В отличие от американского гиперреализма, репрезентующего преимущественно глянцевую и рекламную фотографию, ее немецкий представитель Герхард Рихтер быстро переходит к документальным, репортажным и любительским снимкам. Методами станковой живописи он, помимо свойственной им нестройной композиции, антихудожественности и бытовизма, воспроизводит и исключительно технические особенности такой фотографии: размытость, расфокус, отсутствие глубины.
Те фотографии, что в домашних альбомах не разложены аккуратно по специальным кармашкам, а лежат пачкой в самом конце под обложкой. Производят эффект, схожий с тем, когда ты еще не совсем проснулся или погружен под воду и оттуда смотришь на мир. Эффект, напоминающий моргание старого телевизора, поплывшую картинку экрана. Так в руках Рихтера резкофокусный реализм становится расфокусированным.

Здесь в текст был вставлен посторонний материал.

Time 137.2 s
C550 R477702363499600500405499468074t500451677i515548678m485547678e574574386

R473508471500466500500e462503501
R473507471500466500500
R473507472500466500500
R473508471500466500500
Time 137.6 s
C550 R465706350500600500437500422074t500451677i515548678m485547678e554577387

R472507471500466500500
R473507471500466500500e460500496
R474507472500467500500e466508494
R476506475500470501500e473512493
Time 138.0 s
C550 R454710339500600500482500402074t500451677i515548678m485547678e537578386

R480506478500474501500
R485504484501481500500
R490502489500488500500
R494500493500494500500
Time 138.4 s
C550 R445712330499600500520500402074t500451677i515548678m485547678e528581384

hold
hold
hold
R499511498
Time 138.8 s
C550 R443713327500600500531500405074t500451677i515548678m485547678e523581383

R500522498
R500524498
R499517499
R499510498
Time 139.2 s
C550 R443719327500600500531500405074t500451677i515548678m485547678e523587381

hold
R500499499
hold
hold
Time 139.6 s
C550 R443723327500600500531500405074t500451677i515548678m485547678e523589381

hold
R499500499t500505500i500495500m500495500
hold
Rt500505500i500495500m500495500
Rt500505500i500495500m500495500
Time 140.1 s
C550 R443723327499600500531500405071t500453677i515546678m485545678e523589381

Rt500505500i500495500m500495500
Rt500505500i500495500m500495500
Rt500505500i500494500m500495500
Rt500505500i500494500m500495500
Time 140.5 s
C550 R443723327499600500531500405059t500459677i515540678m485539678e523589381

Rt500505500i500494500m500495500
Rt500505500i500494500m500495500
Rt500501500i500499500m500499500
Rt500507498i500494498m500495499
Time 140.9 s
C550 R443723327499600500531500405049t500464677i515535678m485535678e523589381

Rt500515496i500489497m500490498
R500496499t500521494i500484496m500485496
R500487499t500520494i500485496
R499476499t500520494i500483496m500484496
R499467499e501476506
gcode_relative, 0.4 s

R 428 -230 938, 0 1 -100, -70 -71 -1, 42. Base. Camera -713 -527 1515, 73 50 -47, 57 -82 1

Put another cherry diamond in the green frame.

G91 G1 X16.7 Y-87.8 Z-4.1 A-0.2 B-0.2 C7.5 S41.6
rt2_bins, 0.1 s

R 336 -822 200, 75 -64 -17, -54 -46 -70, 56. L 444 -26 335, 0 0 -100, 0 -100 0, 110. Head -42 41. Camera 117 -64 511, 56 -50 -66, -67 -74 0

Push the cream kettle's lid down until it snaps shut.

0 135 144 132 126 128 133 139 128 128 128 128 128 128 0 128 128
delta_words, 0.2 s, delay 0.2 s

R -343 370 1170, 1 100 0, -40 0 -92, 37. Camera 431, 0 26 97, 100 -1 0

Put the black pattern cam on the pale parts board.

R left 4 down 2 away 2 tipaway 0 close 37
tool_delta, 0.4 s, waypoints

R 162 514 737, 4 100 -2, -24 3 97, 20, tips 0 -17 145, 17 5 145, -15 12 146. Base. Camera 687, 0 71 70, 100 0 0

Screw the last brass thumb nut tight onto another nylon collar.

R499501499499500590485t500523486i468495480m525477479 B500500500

И здесь он странным образом смешивается с импрессионизмом, а фотография перестает быть просто рефреном и интегрируется в живопись, переосмысливается, побеждается, и из документа, вспышки реальности, переходит в область вечного. Все это время Рихтер продолжает писать абстракции, невозможность существования которых вместе с фигуративным искусством своими работами «В. И. Ленин в кепке в стиле Джексона Поллока» опровергла группа «Искусство и язык». Существуя в обоих направлениях одновременно, но не смешивая их, он заново открывает живопись для пересмотра и обновления, для критического диалога с собственным наследием.
Несмотря на это, Рихтер аполитичен, хотя темами его работ и становятся такие события, как смерть в тюрьме членов группы Баадера-Майнхоф или 11 сентября («18 октября 1977 года» и «Сентябрь» соответственно). Всякая идеология, которую у него постоянно находят, приплетая сюда и рождение в Дрездене, и прочее связанное с послевоенным временем, из них вычеркнута. В первую очередь его интересует сама живопись и фигуративное искусство в постинформационную эпоху кино и телевидения. А журналистская хроника в процессе переноса на холст у него превращается в размышления о смерти, сам художественный акт здесь — как текст, работа ума, а картина — как вывод.
И если одной из задач искусства является конструирование реальности, ее документирование, выявление главных примет эпохи, выражение настоящего, короче, репрезентативная и презентативная функции, если взгляд художника-современника — это взгляд на конкретное время будущих поколений (мы больше знаем об истории Рима из фантазий поэтов, нежели из хроник), то Рихтер фиксирует, что фиксировать нечего.